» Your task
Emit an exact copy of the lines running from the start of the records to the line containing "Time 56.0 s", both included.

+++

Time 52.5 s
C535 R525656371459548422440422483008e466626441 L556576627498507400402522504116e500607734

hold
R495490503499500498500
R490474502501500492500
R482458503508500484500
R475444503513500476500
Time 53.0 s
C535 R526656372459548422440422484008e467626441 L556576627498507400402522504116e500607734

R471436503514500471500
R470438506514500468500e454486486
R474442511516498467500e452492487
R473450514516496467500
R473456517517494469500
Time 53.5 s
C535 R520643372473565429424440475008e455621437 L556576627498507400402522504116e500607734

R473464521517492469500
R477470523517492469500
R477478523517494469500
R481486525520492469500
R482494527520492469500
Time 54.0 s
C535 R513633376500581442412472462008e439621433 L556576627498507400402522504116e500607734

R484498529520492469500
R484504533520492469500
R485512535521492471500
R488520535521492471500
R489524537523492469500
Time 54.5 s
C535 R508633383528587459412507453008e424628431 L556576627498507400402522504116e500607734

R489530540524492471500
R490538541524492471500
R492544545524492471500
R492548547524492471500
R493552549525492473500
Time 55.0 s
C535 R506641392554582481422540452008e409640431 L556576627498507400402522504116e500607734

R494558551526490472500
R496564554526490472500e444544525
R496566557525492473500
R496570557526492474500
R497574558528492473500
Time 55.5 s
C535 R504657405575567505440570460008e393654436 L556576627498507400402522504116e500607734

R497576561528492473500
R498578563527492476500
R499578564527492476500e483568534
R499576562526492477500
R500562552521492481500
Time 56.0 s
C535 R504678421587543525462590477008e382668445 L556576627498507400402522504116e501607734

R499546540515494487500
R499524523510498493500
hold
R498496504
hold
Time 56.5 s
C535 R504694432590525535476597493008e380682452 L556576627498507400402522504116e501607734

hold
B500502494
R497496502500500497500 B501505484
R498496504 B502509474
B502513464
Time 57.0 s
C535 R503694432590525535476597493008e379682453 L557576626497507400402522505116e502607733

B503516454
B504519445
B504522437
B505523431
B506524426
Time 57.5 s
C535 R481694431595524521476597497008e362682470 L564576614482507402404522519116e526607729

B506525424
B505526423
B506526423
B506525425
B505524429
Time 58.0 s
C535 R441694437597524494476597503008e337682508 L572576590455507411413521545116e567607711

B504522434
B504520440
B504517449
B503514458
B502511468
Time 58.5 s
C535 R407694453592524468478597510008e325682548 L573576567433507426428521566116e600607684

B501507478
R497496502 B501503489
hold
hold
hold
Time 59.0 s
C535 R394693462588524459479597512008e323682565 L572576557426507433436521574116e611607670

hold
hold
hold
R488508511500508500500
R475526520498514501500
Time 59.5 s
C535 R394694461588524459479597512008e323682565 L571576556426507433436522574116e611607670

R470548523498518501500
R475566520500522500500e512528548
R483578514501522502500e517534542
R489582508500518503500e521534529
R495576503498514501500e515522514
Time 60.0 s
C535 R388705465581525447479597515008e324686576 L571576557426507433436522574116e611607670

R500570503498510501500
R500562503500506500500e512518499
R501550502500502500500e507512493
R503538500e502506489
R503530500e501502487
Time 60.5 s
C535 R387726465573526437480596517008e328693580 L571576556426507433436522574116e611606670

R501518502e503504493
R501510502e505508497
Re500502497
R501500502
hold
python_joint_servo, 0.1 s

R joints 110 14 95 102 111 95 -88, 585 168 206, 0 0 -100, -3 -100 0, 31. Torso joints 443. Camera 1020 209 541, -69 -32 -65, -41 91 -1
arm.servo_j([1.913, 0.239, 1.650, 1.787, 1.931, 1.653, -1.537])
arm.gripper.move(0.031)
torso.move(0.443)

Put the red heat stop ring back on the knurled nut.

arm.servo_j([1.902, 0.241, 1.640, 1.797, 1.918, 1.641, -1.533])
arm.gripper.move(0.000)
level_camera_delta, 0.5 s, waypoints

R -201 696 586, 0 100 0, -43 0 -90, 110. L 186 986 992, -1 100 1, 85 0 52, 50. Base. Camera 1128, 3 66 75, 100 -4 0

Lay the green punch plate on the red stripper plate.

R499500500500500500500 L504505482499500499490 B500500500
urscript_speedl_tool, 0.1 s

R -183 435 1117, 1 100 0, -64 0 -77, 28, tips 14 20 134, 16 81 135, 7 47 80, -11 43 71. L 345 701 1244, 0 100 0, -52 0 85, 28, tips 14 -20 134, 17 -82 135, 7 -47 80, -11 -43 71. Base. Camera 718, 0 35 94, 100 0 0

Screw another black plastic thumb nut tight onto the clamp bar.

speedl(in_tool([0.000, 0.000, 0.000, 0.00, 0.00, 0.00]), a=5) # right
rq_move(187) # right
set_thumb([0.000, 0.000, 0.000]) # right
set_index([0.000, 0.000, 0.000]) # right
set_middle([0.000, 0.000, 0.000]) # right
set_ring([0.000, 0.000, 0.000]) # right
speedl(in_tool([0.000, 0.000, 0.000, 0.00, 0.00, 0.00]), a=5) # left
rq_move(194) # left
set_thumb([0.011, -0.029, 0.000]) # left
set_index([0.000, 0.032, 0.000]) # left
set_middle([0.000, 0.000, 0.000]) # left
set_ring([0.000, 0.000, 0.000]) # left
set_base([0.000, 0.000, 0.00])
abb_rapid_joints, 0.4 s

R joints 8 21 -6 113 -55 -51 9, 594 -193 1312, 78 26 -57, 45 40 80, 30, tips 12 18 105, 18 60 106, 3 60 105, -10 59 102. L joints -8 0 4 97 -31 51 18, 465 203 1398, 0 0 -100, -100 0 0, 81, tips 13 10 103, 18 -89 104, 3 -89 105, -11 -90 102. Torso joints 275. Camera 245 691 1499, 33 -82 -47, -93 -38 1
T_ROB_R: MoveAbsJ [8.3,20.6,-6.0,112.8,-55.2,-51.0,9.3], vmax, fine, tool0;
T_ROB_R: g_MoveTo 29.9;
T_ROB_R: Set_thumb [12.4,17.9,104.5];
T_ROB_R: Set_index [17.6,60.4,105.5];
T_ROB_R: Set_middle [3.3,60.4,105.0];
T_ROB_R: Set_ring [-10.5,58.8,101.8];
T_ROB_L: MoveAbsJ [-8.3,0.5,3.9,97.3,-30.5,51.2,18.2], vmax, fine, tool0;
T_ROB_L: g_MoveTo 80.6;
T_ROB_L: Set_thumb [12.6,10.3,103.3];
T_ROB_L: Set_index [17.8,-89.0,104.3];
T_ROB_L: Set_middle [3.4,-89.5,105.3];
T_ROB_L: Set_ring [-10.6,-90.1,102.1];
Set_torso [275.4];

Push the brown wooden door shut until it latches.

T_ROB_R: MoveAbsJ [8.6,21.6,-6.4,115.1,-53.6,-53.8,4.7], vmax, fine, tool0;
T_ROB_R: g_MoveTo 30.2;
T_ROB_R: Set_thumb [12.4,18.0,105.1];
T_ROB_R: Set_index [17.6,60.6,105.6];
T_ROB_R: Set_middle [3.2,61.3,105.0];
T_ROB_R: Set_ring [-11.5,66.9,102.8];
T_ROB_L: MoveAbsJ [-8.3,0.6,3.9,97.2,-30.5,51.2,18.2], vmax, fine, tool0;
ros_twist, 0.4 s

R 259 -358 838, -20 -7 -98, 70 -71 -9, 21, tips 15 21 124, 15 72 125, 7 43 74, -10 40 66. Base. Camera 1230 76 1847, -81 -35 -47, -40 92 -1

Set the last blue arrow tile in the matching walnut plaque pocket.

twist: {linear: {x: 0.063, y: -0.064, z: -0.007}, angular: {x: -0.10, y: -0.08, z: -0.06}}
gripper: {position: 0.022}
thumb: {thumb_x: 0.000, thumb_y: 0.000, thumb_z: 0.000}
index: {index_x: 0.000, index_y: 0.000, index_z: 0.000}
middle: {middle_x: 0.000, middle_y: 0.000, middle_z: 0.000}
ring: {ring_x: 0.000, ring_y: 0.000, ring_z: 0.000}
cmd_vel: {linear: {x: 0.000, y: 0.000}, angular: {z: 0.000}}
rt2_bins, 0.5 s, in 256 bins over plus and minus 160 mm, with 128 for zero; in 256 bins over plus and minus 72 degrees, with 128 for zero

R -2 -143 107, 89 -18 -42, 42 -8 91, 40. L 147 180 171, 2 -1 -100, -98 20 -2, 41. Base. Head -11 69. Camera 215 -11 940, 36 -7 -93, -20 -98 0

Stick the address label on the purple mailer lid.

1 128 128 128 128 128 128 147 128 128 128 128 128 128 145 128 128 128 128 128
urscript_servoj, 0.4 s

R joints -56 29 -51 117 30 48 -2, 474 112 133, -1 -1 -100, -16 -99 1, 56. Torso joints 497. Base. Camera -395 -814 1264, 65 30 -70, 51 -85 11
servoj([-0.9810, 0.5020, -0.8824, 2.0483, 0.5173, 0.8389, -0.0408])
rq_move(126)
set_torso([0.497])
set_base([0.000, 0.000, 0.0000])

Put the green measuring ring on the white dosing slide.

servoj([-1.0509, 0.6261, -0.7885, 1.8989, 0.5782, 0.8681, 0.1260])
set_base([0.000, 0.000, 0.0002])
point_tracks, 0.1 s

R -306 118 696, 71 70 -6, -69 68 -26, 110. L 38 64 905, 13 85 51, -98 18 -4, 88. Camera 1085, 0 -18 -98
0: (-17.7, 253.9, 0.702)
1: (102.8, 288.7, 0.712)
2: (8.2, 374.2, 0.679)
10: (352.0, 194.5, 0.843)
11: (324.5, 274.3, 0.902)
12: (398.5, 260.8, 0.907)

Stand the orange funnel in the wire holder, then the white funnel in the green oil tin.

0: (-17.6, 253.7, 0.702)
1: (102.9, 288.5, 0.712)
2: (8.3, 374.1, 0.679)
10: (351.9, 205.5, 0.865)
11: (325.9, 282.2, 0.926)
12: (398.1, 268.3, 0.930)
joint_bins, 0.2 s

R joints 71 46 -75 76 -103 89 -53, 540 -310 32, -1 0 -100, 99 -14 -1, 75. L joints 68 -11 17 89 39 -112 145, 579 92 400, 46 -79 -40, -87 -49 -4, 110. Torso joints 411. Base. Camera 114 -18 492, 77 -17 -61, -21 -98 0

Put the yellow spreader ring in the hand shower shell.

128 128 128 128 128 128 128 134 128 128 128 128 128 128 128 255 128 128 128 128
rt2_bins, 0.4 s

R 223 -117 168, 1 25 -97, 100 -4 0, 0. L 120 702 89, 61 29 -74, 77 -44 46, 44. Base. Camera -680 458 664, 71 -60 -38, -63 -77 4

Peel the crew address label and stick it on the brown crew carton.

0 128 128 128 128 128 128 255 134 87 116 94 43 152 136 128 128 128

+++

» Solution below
Time 52.5 s
C535 R525656371459548422440422483008e466626441 L556576627498507400402522504116e500607734

hold
R495490503499500498500
R490474502501500492500
R482458503508500484500
R475444503513500476500
Time 53.0 s
C535 R526656372459548422440422484008e467626441 L556576627498507400402522504116e500607734

R471436503514500471500
R470438506514500468500e454486486
R474442511516498467500e452492487
R473450514516496467500
R473456517517494469500
Time 53.5 s
C535 R520643372473565429424440475008e455621437 L556576627498507400402522504116e500607734

R473464521517492469500
R477470523517492469500
R477478523517494469500
R481486525520492469500
R482494527520492469500
Time 54.0 s
C535 R513633376500581442412472462008e439621433 L556576627498507400402522504116e500607734

R484498529520492469500
R484504533520492469500
R485512535521492471500
R488520535521492471500
R489524537523492469500
Time 54.5 s
C535 R508633383528587459412507453008e424628431 L556576627498507400402522504116e500607734

R489530540524492471500
R490538541524492471500
R492544545524492471500
R492548547524492471500
R493552549525492473500
Time 55.0 s
C535 R506641392554582481422540452008e409640431 L556576627498507400402522504116e500607734

R494558551526490472500
R496564554526490472500e444544525
R496566557525492473500
R496570557526492474500
R497574558528492473500
Time 55.5 s
C535 R504657405575567505440570460008e393654436 L556576627498507400402522504116e500607734

R497576561528492473500
R498578563527492476500
R499578564527492476500e483568534
R499576562526492477500
R500562552521492481500
Time 56.0 s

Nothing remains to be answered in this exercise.